Message ID CY4PR07MB2885AFCD45C697C0522D37BDE4C50@CY4PR07MB2885.namprd07.prod.outlook.com
State New, archived
Headers

Commit Message

Saharoy, Saikat June 20, 2017, 10:06 p.m. UTC
  Hi,

I am resubmitting the memcpy patch for ThunderX2 platform, as given below.
This version of memcpy patch addresses the earlier issues regarding failing glibc tests and too many branches.

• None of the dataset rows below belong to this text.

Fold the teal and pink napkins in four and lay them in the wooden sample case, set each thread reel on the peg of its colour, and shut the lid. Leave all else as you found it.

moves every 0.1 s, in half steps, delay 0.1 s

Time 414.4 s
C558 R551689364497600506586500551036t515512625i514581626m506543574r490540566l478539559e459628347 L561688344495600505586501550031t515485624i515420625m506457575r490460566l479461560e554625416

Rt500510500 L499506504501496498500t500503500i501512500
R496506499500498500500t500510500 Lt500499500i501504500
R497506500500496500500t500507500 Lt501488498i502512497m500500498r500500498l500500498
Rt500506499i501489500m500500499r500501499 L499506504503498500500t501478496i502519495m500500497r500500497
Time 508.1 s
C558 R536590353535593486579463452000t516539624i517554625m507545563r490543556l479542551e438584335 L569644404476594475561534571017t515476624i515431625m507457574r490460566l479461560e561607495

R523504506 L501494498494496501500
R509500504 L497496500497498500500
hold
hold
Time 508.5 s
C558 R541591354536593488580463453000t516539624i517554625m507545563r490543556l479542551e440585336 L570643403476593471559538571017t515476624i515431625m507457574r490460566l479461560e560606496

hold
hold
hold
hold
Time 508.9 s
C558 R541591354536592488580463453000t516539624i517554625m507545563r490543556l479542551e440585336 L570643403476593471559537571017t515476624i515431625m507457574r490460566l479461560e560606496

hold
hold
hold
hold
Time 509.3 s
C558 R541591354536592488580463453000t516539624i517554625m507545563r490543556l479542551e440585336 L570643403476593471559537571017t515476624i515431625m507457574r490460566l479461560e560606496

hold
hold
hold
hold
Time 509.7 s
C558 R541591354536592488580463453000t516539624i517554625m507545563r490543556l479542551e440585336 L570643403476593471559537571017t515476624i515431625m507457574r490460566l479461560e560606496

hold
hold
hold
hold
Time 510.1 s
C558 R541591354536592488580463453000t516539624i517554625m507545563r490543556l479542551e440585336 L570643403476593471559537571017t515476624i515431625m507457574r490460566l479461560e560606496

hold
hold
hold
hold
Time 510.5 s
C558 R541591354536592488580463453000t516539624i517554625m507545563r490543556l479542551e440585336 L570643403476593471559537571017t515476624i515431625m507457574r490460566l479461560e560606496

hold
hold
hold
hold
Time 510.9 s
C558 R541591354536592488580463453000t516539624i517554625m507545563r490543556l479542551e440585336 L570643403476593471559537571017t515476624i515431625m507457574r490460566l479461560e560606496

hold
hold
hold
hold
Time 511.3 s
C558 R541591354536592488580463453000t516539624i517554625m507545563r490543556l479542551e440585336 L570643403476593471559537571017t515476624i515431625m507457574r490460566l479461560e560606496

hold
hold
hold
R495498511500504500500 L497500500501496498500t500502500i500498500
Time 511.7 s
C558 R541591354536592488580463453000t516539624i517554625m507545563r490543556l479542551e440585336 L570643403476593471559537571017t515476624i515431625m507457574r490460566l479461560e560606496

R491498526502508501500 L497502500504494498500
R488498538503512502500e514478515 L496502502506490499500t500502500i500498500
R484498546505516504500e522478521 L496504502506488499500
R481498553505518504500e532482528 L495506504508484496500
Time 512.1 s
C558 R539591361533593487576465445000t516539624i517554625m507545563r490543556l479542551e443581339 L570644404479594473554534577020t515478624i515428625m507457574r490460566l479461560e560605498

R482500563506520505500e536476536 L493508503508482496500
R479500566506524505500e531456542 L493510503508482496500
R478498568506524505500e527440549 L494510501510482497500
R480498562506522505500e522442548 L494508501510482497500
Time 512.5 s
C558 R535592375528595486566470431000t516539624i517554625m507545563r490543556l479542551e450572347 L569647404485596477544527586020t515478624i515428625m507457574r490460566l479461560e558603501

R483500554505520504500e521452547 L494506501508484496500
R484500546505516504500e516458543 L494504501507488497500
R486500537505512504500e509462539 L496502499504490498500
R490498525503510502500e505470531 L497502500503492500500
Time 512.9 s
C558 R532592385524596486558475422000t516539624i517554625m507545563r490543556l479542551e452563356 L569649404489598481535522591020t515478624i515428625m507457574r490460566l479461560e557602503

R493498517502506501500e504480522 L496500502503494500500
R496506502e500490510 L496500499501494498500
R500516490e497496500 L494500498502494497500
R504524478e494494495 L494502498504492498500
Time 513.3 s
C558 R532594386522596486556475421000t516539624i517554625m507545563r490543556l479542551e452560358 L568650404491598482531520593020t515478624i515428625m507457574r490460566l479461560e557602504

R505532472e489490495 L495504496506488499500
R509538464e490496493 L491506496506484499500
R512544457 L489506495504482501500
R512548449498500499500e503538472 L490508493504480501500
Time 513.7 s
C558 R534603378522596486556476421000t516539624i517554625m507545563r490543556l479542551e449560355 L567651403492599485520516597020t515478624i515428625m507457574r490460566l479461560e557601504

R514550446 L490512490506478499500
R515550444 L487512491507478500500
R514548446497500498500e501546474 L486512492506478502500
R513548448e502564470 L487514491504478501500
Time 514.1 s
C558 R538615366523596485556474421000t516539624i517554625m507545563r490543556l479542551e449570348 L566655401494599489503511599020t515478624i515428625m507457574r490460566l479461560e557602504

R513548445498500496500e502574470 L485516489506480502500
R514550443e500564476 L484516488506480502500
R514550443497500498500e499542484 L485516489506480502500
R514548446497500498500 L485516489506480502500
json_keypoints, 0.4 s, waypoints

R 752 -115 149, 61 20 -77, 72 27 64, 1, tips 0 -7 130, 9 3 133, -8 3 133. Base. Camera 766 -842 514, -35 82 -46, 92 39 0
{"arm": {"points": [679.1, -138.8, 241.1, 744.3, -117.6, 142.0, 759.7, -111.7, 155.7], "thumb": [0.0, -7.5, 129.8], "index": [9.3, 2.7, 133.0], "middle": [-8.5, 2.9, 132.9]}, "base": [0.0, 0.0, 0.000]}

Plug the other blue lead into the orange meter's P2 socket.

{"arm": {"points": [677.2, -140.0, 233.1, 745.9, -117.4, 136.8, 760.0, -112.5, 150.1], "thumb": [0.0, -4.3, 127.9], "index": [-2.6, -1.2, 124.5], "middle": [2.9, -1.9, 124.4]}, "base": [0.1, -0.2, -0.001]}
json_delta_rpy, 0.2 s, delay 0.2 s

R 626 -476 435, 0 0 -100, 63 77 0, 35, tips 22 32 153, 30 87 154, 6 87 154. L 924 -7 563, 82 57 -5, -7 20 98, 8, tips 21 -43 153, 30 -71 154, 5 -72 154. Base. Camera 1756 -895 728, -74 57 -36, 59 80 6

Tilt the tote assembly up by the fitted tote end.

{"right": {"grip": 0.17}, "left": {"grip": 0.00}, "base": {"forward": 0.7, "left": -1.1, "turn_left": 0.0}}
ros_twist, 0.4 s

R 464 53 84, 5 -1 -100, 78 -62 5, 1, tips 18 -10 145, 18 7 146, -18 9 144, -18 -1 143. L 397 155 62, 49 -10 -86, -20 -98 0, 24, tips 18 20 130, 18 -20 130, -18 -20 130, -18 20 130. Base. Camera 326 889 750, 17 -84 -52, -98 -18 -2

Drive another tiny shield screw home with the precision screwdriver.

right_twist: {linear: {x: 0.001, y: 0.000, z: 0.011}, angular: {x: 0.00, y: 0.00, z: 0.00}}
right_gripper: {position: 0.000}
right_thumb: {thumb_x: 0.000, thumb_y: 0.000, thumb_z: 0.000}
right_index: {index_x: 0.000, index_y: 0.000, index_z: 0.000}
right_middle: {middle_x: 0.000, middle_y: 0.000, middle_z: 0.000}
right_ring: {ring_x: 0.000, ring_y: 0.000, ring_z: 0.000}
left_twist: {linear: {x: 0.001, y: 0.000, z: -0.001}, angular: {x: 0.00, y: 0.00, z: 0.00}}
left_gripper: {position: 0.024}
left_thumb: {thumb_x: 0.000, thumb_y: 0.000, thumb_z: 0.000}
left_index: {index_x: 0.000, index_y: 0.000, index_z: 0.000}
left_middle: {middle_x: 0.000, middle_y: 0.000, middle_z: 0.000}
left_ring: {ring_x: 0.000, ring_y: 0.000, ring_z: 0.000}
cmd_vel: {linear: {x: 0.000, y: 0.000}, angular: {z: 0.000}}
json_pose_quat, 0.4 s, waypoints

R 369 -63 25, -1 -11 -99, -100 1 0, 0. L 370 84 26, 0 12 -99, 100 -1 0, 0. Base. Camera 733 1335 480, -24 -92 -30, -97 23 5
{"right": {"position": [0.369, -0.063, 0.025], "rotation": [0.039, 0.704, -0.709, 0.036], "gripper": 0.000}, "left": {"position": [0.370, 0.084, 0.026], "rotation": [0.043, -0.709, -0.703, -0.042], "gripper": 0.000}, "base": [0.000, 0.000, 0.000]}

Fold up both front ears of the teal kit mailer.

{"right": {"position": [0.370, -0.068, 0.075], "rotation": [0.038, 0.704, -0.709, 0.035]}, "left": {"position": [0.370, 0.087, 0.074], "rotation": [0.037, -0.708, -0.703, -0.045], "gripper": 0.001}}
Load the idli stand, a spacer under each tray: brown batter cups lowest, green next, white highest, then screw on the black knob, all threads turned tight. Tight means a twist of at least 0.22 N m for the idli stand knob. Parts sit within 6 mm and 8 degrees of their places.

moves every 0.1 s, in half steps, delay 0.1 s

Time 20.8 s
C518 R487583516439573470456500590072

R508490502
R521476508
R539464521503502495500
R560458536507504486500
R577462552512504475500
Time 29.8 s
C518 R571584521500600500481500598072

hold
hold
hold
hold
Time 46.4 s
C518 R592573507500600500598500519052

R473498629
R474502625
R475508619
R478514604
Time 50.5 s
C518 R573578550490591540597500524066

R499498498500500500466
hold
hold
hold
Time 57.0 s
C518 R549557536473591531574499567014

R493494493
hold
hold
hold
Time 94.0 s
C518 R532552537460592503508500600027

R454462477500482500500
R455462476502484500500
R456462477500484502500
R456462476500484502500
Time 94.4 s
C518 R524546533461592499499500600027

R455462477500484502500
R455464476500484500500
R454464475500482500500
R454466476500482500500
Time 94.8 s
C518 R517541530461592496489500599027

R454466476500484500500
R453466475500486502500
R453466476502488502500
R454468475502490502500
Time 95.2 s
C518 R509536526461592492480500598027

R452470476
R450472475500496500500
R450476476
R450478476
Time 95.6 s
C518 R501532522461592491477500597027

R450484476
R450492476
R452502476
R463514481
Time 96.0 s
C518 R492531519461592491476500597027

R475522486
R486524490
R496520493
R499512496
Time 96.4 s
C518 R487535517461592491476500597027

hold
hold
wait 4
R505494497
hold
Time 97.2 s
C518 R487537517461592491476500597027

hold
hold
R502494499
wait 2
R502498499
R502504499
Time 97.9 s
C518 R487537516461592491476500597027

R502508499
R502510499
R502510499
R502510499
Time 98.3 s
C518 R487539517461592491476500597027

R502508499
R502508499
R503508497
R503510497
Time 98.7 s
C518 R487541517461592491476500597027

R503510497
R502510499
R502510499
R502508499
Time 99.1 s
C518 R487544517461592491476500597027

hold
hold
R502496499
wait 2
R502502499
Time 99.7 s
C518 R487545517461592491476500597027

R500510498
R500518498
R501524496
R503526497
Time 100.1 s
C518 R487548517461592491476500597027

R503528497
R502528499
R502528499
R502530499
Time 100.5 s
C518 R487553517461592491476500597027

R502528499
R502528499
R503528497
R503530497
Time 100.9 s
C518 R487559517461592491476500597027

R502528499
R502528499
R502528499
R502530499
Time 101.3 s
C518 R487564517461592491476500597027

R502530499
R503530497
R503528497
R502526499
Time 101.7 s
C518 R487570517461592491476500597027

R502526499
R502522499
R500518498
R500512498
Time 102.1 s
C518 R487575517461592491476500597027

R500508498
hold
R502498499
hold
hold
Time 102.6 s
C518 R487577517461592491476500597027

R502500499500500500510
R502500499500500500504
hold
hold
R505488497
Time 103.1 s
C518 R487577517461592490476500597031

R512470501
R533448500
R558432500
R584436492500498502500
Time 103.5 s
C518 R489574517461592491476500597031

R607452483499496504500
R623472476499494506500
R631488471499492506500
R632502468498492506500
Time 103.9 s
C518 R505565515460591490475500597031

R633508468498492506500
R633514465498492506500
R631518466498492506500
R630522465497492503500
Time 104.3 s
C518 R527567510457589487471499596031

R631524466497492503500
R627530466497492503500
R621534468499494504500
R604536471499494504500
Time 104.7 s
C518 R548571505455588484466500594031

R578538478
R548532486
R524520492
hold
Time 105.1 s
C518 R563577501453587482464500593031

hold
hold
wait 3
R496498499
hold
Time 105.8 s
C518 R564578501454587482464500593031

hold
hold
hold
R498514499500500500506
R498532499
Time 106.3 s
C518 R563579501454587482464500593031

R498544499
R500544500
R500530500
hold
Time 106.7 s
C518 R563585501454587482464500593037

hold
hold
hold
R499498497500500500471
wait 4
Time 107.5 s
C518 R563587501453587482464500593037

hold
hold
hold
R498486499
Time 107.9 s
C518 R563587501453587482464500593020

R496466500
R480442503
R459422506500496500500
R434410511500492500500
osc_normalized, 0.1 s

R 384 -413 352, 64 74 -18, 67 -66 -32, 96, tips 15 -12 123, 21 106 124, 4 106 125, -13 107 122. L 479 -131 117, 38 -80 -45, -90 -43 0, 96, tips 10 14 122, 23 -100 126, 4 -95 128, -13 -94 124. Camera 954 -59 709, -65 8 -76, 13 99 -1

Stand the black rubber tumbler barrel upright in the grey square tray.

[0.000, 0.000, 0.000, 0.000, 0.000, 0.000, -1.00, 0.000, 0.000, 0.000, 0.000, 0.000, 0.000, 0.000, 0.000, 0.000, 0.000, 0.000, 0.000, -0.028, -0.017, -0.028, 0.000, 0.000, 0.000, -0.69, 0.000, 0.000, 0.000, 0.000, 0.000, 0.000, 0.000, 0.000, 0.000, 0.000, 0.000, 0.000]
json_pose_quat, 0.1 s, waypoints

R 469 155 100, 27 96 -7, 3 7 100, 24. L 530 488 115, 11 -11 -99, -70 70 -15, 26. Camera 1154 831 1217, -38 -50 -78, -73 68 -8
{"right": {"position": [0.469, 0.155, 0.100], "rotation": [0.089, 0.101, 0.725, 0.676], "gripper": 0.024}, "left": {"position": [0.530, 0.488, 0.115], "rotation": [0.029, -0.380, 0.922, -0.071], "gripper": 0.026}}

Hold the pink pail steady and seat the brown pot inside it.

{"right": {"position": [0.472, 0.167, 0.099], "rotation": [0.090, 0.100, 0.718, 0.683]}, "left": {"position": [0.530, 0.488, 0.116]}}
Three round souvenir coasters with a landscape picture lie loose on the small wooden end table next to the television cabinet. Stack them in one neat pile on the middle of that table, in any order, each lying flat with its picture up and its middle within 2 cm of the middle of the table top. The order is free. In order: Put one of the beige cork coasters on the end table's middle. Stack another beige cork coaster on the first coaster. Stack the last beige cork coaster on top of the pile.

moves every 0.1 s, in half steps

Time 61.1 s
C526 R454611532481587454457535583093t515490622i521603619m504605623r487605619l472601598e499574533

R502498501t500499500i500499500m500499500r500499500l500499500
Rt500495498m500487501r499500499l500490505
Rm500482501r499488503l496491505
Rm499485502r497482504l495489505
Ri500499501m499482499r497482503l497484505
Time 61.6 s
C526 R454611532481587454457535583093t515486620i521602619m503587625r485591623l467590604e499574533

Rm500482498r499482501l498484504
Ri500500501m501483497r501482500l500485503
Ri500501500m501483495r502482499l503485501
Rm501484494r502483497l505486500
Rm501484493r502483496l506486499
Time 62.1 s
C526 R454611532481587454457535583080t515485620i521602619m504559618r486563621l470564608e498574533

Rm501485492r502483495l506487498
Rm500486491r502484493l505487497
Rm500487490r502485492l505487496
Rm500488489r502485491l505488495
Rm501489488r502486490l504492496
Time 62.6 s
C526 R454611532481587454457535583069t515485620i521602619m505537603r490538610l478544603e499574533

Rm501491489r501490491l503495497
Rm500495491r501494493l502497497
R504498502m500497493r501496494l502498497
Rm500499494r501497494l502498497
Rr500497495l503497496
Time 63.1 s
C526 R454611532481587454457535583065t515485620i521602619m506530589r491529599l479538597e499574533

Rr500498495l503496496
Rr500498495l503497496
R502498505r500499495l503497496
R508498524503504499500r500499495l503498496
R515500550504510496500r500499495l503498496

The memcpy patch for ThunderX2 uses SIMD instructions to improve performance for large copy sizes.
Standalone execution of Glibc's 'bench-memcpy-random' test on ThunderX2 platform shows expected gain for copy sizes: 4k, 8k, 16k, 32k and 64k using ThunderX2 version of memcpy compared to the default/generic version of memcpy

Results from running "make bench" in Glibc environment however, shows the generic version of memcpy to be faster than simd vesrion of memcpy; I am not sure why the results differ between standalone execution of bench-memcpy-random and running 'make bench' from within Glibc environment, but will appreciate if anyone has any suggestion/comments.


Thanks,

-Roy

saikat.saharoy@caviumnetworks.com
  

Comments

Richard Henderson June 21, 2017, 3:02 a.m. UTC | #1
On 06/20/2017 03:06 PM, Saharoy, Saikat wrote:
>     /* Support sysdeps/aarch64/multiarch/memcpy.c and memmove.c.  */
>     IFUNC_IMPL (i, name, memcpy,
> -	      IFUNC_IMPL_ADD (array, i, memcpy, IS_THUNDERX (midr),
> -			      __memcpy_thunderx)
> -	      IFUNC_IMPL_ADD (array, i, memcpy, 1, __memcpy_generic))
> +              IFUNC_IMPL_ADD (array, i, memcpy, IS_THUNDERX2 (midr) || IS_THUNDERX2PA (midr),
> +                              __memcpy_thunderx2)
> +              IFUNC_IMPL_ADD (array, i, memcpy, IS_THUNDERX (midr),
> +                              __memcpy_thunderx)
> +              IFUNC_IMPL_ADD (array, i, memcpy, 1, __memcpy_generic))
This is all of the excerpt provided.